Ufora Notifications: fix timestamp (i think), unlimited length, FULL html-to-markdown support (eg. hyperlinks, file download links, ...), clean up some ugly stuff

2021-08-11 20:43:45 +02:00 · 2021-08-11 20:43:45 +02:00 · 3b1426b048
parent 9561b98f98
commit 3b1426b048
2 changed files with 16 additions and 45 deletions
--- a/data/embeds/ufora.py
+++ b/data/embeds/ufora.py
@ -1,17 +1,17 @@
-from datetime import datetime, timedelta
+from datetime import datetime
 from discord import Embed, Colour
 from functions.stringFormatters import leadingZero as lz
 from functions.timeFormatters import intToWeekday
-from html import unescape
+from markdownify import markdownify as md
 import pytz
-import re


 class UforaNotification:
    def __init__(self, content: dict, course, notif_id, course_id):
        self._content: dict = content
        self._course = course
-        self._notif_id, self._course_id = notif_id, course_id
+        self._notif_id = notif_id
+        self._course_id = course_id
        self._view_url = self._create_url()
        self._title = self._clean_content(self._content["title"])
        self._description = self._get_description()
@ -40,54 +40,24 @@ class UforaNotification:
    def _get_description(self):
        desc = self._clean_content(self._content["summary"])
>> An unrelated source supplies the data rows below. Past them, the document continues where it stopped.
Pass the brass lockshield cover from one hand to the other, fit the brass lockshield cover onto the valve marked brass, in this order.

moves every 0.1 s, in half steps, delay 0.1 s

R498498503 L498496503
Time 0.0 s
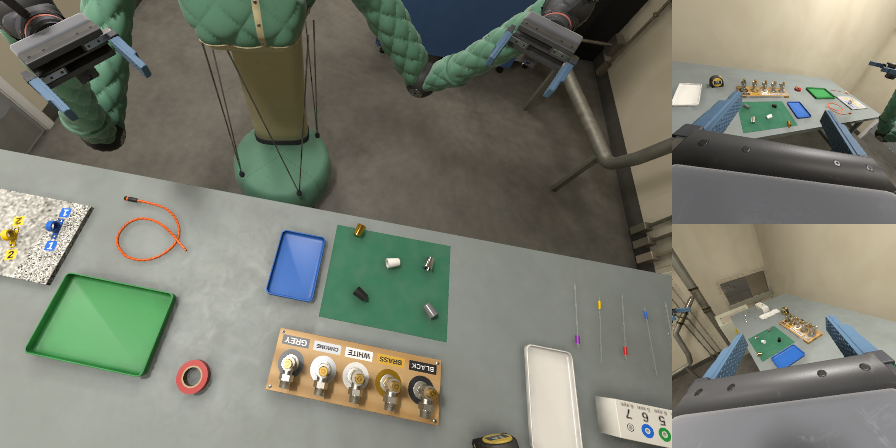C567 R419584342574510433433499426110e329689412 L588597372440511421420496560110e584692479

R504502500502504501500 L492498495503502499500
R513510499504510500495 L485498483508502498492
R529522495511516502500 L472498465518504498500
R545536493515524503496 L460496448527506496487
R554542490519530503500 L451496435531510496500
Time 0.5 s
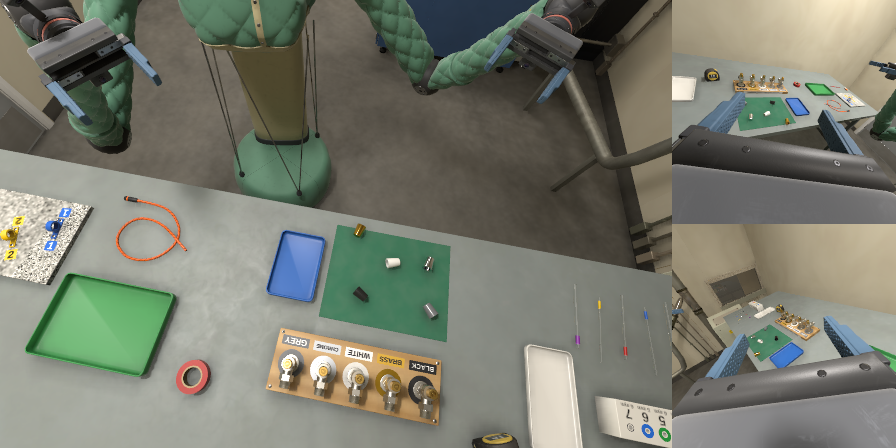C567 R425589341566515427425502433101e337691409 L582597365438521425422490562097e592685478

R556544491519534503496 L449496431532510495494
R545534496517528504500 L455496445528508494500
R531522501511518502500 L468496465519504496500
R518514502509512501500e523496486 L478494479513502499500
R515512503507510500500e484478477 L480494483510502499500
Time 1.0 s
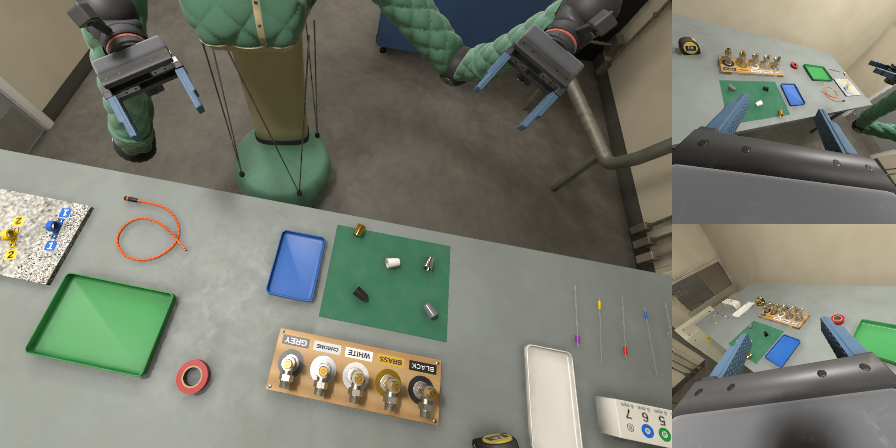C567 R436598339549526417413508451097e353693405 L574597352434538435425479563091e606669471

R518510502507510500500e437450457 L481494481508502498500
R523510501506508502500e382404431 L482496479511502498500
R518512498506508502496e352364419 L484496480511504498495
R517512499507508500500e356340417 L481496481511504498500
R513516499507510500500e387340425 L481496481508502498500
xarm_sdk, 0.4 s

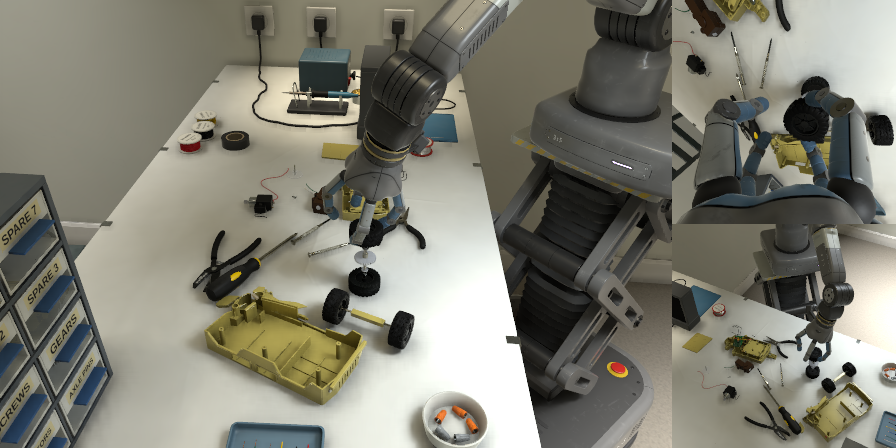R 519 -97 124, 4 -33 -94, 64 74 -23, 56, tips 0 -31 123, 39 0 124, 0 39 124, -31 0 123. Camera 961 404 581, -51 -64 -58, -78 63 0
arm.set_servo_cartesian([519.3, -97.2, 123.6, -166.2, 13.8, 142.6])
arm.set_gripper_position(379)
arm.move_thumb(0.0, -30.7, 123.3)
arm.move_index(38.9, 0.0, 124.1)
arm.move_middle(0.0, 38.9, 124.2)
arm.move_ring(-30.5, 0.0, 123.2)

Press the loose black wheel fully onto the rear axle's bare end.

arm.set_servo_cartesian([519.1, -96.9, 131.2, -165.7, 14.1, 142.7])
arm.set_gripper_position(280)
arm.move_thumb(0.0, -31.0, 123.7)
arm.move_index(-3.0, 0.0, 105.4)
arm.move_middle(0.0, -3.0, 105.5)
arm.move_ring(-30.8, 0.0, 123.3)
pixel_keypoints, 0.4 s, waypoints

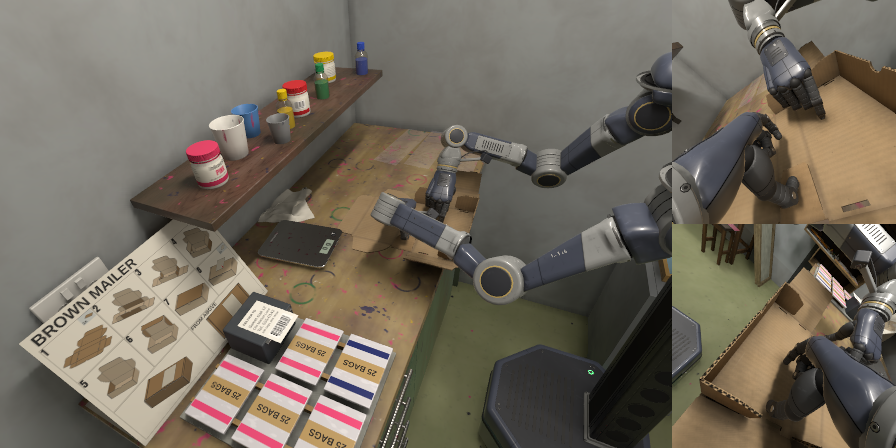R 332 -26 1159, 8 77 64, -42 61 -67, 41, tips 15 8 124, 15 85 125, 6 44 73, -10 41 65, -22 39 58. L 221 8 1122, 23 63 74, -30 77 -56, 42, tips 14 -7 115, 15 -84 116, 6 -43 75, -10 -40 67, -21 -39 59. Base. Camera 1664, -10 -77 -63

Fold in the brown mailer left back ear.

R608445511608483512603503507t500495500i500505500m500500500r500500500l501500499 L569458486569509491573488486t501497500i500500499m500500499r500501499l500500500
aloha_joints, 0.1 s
-        if len(desc) > 500:
-            return desc[:497] + "..."
+        if len(desc) > 4096:
+            return desc[:4093] + "..."

        return desc

    def _clean_content(self, text: str):
-        # Dict with HTML & markdown tags to replace
-        html_table = {
-            # CHARACTERS:
-            "&amp;": '&',
-            "&quot;": '"',
-            "apos;": "'",
-            "&gt;": ">",
-            "&lt;": "<",
-            # MARKDOWN SUPPORT:
-            "<b>": "**",
-            "</b>": "**",
-            "<strong>": "**",
-            "</strong>": "**",
-            "<i>": "*",
-            "</i>": "*",
-            "<em>": "*",
-            "</em>": "*",
-            "<del>": "~~",
-            "</del>": "~~",
-            "<ins>": "__",
-            "</ins>": "__",
-            # Represent paragraphs with newlines
-            "</p>": "\n",
-            "<br>": "\n",
-            "<br/>": "\n",
-            "<br />": "\n"
-        }
-
-        # Unescape HTML
-        for key, value in html_table.items():
-            text = text.replace(key, value)
-
-        # Remove HTML tags
-        return unescape(re.sub(r"<[^>]*>", "", text))
+        return md(text)

    def _get_published(self):
-        time_string = "%a, %d %b %Y %H:%M:%S %Z"
-        dt = datetime.strptime(self._content["published"], time_string)\
+        # Datetime is unable to parse the timezone because it's useless
+        # We will hereby cut it out and pray the timezone will always be UTC+0
+        published = self._content["published"].rsplit(" ", 1)[0]
+        time_string = "%a, %d %b %Y %H:%M:%S"
+        dt = datetime.strptime(published, time_string)\
            .astimezone(pytz.timezone("Europe/Brussels"))

-        # Apply timezone offset
-        dt = dt + timedelta(hours=dt.utcoffset().seconds//3600)
+        # Apply timezone offset in a hacky way
+        dt = dt + dt.utcoffset()

        return "{} {}/{}/{} om {}:{}:{}".format(
            intToWeekday(dt.weekday()),
--- a/requirements.txt
+++ b/requirements.txt
@ -17,4 +17,5 @@ quart==0.15.1
 Quart-CORS==0.5.0
 attrs~=21.2.0
 dacite~=1.6.0
-pytest==6.2.4
+pytest==6.2.4
+markdownify==0.9.2